General MacAlister is represented in three-quarter view, bust length, and facing the right. His eyes are blue, but the right eye is clouded and lighter in color than the left. There is no sign of isolated damage or fading, confirming that this color difference was among MacAlister’s physical attributes. He wears a brown coat; white, frilled vest edged in black; tall collar; and a white cravat tied in a bow. His closely cropped hair is powdered, and an unidentified rocky landscape through which a small river runs is painted in the background; it probably represents a place of personal significance in Scotland or India, possibly even Seringapatam and the Cauvery River. Smart depicted MacAlister inside of a penciled oval tromp l’oeil frame. The drawing is replete with physically informative details and is larger and more finished than drawings intended to function exclusively as preparatory sketches, though it may also have served this purpose. Beneath the elaborate penciled border is written in large graphite script “Genl Macalester.” This inscription is not in the artist’s hand and almost certainly a later addition. A Colnaghi label was removed from the verso after the work entered the museum’s collection.
The sitter is likely Major-General Keith MacAlister (1746–1820) of the Madras Cavalry. He was the eldest of three soldier brothers who served with distinction in India. MacAlister was born at Skerrinish in the Isle of Skye and ascended through the ranks rapidly following his appointment as cadet in 1777. He became captain in 1796; lieutenant-colonel in 1799; colonel in 1809; and major-general in 1812. He is celebrated particularly for his role in the 1799 storming and capture of Seringapatam, a decisive battleground in the Fourth Anglo-Mysore War, and for rescuing his brother Matthew from a long imprisonment in the same city. MacAlister was also instrumental in organizing the Madras Light Cavalry.5 Smart’s portrait of MacAlister would have been painted between 1800 and 1810, when the sitter was an older man and had returned to England before settling in Scotland.
The Nelson-Atkins Museum of Art owns a Smart portrait on ivory called Keith Michael Alexander, dated 1810. Although he wears a military uniform rather than civilian clothes, the sitter is identical to the one in the Cleveland drawing—note in particular the differently colored eyes and the blue veins at the left temple. Although it was painted in 1810, possibly some years after the Cleveland sketch, the sitter’s hair loss is more pronounced in the earlier drawing. This inconsistency can be explained by the fact that Regency fashion called for men to comb their hair forward, thereby obscuring baldness, as seen here. Otherwise, the portraits are so similar that it is likely that Smart was consulting the earlier finished drawing when executing the 1810 miniature in ivory.

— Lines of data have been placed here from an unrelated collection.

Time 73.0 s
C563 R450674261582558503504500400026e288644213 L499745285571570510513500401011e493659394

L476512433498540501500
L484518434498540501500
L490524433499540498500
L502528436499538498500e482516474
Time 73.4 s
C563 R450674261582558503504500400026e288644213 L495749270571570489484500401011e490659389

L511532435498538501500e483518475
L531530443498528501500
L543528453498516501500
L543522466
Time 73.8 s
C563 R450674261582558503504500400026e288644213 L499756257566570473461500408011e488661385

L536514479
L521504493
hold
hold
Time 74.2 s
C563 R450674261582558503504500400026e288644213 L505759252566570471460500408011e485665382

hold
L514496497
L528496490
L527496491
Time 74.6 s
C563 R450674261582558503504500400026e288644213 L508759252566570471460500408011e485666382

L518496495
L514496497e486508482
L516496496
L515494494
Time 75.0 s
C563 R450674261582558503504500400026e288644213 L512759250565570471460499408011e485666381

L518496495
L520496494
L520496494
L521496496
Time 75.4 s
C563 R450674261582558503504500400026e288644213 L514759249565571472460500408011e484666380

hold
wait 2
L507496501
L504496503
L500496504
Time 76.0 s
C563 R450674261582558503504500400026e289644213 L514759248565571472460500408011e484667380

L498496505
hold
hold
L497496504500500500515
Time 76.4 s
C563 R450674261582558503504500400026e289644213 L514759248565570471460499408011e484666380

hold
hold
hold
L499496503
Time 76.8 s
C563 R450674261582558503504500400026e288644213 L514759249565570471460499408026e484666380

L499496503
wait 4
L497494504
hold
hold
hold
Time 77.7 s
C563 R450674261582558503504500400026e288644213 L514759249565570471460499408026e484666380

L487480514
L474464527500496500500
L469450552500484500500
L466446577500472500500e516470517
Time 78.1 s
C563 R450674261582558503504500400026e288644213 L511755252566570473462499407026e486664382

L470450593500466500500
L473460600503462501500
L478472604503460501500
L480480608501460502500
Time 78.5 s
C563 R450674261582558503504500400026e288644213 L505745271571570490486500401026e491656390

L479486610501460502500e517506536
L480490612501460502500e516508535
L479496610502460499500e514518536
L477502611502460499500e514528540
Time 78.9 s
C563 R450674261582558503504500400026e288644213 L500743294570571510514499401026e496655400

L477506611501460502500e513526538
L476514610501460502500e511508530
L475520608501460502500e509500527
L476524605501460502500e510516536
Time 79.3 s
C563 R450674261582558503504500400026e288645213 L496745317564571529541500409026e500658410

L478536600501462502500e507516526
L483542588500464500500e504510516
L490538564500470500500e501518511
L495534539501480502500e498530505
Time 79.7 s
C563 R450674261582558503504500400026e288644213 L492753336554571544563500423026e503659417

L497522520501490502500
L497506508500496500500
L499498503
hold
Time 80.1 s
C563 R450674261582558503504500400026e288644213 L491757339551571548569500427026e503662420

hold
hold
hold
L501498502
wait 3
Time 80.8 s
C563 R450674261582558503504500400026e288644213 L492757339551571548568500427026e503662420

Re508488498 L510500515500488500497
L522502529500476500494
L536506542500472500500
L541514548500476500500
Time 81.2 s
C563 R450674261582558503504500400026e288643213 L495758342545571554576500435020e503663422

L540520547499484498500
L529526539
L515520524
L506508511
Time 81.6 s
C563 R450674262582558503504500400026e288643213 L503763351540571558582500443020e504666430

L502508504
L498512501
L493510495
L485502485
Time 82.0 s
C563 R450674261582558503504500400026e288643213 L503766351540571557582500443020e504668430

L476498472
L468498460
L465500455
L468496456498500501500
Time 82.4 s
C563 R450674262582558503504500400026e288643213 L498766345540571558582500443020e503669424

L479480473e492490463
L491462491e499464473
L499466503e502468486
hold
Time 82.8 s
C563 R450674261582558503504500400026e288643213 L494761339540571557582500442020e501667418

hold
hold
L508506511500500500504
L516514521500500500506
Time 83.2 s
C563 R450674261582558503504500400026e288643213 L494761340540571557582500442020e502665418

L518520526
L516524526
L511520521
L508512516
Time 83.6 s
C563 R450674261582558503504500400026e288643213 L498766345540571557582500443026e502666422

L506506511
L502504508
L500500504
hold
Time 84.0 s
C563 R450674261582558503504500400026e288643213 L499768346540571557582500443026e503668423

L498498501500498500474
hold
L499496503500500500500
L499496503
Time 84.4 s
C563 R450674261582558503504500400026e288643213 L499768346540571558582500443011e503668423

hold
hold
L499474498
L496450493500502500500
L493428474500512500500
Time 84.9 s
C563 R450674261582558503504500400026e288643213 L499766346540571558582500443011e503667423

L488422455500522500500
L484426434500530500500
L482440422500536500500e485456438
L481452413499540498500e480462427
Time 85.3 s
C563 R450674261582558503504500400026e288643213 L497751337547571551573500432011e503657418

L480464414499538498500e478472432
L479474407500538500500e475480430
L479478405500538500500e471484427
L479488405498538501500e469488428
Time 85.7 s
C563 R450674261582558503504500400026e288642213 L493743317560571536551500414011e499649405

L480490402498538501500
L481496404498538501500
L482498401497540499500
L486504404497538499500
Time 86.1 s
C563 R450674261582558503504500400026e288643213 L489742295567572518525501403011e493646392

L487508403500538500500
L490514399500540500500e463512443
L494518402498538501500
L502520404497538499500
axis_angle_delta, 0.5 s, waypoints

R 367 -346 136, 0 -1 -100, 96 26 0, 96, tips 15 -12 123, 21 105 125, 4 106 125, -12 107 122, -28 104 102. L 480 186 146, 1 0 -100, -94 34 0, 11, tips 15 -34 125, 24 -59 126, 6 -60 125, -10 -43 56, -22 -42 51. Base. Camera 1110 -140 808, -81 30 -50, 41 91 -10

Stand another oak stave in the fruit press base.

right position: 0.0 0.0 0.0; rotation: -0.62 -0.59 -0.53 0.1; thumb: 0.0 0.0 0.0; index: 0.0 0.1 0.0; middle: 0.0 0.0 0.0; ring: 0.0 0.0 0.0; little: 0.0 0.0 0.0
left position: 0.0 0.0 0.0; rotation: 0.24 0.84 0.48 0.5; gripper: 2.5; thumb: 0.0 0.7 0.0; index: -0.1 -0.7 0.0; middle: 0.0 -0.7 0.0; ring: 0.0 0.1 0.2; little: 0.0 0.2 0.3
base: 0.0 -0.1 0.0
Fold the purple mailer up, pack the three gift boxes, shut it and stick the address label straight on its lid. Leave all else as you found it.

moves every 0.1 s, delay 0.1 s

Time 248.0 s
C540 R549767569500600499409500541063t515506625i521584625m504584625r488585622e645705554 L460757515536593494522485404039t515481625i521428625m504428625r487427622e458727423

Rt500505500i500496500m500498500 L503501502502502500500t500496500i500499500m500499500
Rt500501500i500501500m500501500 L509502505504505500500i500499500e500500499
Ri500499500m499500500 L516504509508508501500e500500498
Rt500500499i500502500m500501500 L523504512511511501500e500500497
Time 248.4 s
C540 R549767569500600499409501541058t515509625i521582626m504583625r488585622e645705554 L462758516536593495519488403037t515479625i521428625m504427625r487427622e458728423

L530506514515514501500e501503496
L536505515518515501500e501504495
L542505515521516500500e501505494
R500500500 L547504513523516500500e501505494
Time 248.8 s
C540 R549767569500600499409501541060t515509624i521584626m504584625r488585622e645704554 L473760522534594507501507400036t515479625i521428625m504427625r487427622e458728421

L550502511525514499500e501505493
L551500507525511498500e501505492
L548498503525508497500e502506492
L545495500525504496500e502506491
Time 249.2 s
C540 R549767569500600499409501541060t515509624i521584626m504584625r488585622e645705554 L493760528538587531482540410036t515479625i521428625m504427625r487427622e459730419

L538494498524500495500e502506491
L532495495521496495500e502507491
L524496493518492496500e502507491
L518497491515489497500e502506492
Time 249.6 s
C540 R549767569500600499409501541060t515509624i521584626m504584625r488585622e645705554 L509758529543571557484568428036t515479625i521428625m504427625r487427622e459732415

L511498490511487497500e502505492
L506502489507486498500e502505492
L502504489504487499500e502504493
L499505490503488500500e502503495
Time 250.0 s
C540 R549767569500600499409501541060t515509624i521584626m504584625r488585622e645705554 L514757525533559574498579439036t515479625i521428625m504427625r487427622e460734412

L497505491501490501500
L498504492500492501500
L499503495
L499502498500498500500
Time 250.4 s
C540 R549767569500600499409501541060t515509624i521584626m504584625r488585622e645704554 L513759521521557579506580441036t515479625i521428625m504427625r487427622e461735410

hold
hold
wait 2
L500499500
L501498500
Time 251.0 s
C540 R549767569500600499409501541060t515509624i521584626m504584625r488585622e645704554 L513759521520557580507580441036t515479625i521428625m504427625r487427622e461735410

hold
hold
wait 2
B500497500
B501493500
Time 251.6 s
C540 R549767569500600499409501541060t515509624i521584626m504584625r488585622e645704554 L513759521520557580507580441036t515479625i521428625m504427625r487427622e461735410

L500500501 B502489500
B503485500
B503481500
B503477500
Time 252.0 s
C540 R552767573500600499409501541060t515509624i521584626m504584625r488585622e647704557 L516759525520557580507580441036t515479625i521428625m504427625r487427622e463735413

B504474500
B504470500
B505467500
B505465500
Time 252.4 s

Both “General Macalister” and “Colonel Keith Michael Alexander” are listed by Daphne Foskett among Smart’s sitters, but she reproduces images only of the latter Nelson-Atkins miniature. No additional portraits of the period depicting gentlemen of either name have been discovered at this time. The Nelson-Atkins ivory has been called Keith Michael Alexander by tradition at least since it was in the Mr. and Mrs. John W. Starr collection before entering the museum in 1958. However, the miniature has not been removed from the frame since its acquisition, and there is no evidence of an inscription. It is likely that Keith Michael Alexander is a mistaken interpretation of the name Keith MacAlister, particularly because no record of a soldier by the name of Keith Michael Alexander has been discovered.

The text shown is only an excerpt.